A full commercial electrical installation across the newly extended and refurbished The Clover Leaf Cafe at Chacewater Garden Centre, covering three-phase power distribution, decorative lighting, catering power circuits, electric heating supplies, and fire detection first fix - all completed to current wiring regulations with an Electrical Installation Certificate issued on completion.
Commercial cafe refurbishments don’t follow a simple formula. When a venue is expanding its footprint and simultaneously redesigning its existing spaces, the electrical scope tends to grow in every direction at once – new circuits layered alongside legacy wiring, high-level cable routes across extended structures, and a catering area that demands far more power than the average domestic or light commercial setup. That was exactly the brief for this project at The Clover Leaf Cafe, part of Chacewater Garden Centre, where we carried out a comprehensive electrical fit-out covering the new extension, the refurbished seating areas, the serving counter, heating circuits, and the first-fix fire detection wiring throughout the new section.
The foundation of the whole installation was a new three-phase power supply route. A 10mm five-core steel wire armoured cable was pulled from the main incoming distribution board and routed at high level, clipped to the rafters across the building. To carry out this work safely and without the need for hired scaffold towers, we used an on-site scissor lift. The cable terminated into a new eight-way three-phase consumer unit, positioned within the catering office area to give a logical, accessible distribution point for all the new circuits feeding the cafe. Working from a dedicated sub-distribution unit like this keeps the installation clean and straightforward to maintain – any future changes or additional circuits can be picked up from a single point rather than running back to the main board each time.
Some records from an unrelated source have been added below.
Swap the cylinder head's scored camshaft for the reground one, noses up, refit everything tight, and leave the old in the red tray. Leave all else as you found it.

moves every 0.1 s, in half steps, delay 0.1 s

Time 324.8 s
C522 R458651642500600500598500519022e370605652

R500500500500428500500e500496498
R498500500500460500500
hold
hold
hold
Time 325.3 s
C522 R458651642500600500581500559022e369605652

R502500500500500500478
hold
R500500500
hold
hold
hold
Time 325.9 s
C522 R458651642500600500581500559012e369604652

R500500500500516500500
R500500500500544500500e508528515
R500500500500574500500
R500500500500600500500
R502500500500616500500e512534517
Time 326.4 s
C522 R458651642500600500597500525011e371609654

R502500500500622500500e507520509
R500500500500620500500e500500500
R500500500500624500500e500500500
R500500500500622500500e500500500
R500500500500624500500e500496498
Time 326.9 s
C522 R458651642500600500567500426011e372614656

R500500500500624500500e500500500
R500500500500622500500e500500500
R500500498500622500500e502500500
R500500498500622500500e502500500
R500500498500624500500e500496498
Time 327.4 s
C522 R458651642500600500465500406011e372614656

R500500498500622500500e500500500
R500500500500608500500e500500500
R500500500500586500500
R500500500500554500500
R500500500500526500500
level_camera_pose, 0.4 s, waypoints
From that distribution unit, circuits were run out to serve every area of the venue. The new cafe extension received its own lighting arrangement – twelve wall light fittings supplied by the client, five pendant fittings including two three-gang cluster pendants, and two exterior wall lights positioned either side of the patio doors, all controlled via one-way switches. An emergency bulkhead was also installed in the extension, fitted with a key switch test point as required for commercial premises. The existing seating area was rewired for twenty-two wall fittings and a further six pendants, with individual one-way switch control throughout. A neat feature of the existing area was the indirect LED lighting installed within the Dog House sign itself – a detail that required careful wiring to sit flush within the built structure and give a clean, even result when lit.
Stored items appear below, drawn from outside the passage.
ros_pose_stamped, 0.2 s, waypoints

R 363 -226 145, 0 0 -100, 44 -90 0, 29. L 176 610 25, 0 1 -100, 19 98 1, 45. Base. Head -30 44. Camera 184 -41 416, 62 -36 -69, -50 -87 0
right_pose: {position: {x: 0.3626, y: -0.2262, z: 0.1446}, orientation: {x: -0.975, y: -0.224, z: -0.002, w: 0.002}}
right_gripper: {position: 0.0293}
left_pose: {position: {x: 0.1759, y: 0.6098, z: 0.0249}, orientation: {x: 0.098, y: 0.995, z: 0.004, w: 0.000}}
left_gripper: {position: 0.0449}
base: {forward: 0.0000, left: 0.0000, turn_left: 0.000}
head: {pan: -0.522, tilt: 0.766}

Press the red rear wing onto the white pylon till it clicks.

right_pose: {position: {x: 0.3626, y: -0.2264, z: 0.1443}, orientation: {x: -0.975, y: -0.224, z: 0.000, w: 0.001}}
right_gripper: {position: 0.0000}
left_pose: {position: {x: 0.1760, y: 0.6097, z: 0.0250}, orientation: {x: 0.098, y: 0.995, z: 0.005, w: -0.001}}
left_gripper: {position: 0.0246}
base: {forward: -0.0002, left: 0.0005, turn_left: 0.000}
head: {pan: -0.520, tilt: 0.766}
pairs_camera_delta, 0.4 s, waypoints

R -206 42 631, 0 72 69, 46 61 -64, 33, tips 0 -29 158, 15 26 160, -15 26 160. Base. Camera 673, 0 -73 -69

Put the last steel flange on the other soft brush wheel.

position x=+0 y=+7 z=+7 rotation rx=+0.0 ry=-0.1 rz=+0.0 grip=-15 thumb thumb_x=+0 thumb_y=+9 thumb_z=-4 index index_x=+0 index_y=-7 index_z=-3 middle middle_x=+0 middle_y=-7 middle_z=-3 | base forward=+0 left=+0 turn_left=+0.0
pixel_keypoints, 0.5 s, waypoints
The serving area is where the power demands really step up. Fourteen double socket outlets were installed around the counter, alongside a dedicated 20-amp supply for the water heater with its own local isolator, two 16-amp supplies for coffee grinders, and a 32-amp single-phase circuit feeding two 16-amp coffee machine outlets – again with a local isolator switch for safe isolation when required. All sockets and isolator switches within the counter area were finished in decorative matt black to match the design intent of the space, a specification that ran through the extension and seating areas too. USB-A and USB-C charging outlets were incorporated into the double sockets throughout the customer areas, including sockets built into the base of the bench seating – a practical detail for any modern hospitality venue.
Eight separate electrical supplies were run for electric radiators across the cafe, each with its own local isolator switch. The radiator units themselves were to be fitted separately, but having dedicated, individually switched feeds in place means the heating can be managed room by room without everything running from a single circuit. For a space that operates at different occupancy levels throughout the day, that flexibility makes a real difference to how the heating can be controlled in practice.
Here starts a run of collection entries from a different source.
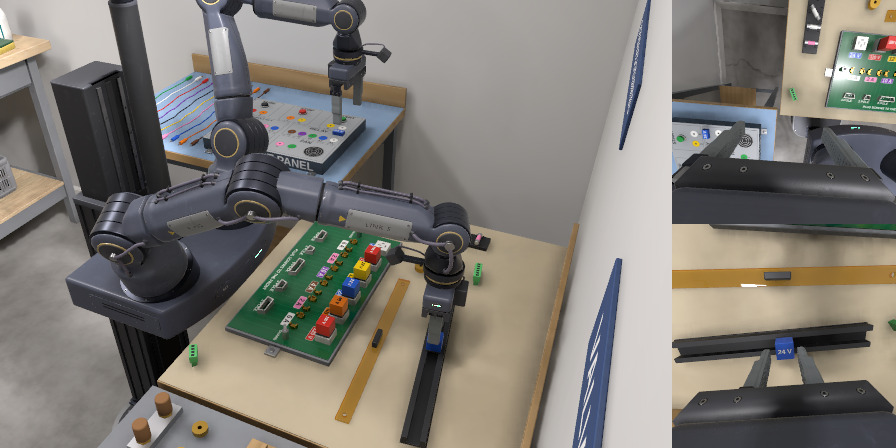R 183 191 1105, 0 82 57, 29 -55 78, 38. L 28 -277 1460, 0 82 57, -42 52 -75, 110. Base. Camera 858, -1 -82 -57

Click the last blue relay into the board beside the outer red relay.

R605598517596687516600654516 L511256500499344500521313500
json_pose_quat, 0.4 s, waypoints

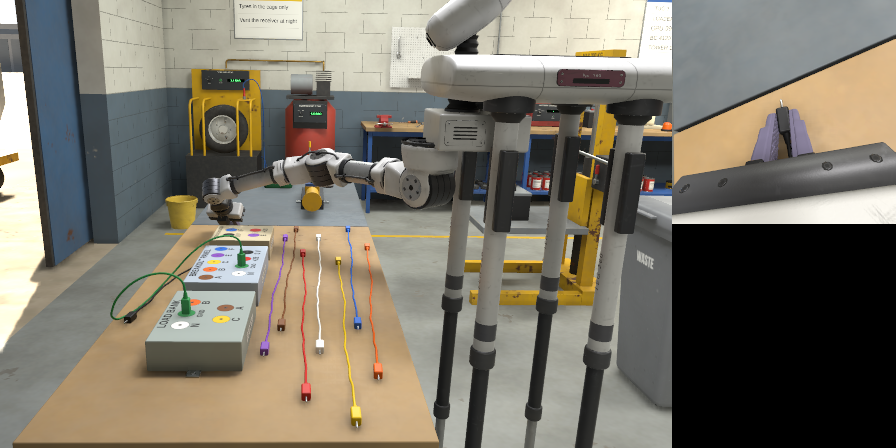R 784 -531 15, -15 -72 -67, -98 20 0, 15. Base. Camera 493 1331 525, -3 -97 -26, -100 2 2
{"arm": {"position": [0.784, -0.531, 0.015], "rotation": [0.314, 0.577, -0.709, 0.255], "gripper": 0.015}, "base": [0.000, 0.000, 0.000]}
On the external side of the building, two IP-rated single-gang socket outlets were installed in the staff area, intended to serve walk-in refrigeration equipment. These circuits were kept entirely separate from the customer-facing power, which is standard practice in catering environments where kitchen and refrigeration loads need their own dedicated provision.
Cable routes throughout the masonry walls were formed using dustless extraction equipment – a channel cutting method that controls debris rather than filling the entire space with dust during an active refurbishment. Where cabling needed to pass through plasterboard, any holes were patched and first-filled on completion, leaving surfaces ready for the fine filling and decoration to be carried out by the finishing trades.
The fire detection first fix in the cafe extension covered wiring to three detector and alarm points, with all cabling run in FP200 mineral insulated fire-resistant cable. First fix at this stage means the cabling is in position and ready for the detector heads and panel connections to follow once the building works are at the right point, without needing to return and re-open walls or ceilings.
With all circuits installed across the extension, the existing seating area, the serving counter, and the staff side of the building, full electrical testing was carried out on every altered and newly installed circuit. An Electrical Installation Certificate was produced on completion, and the relevant Building Control Notification of Electrical Works was submitted – both required for any notifiable electrical work in a commercial setting and important documentation for the venue to hold going forward.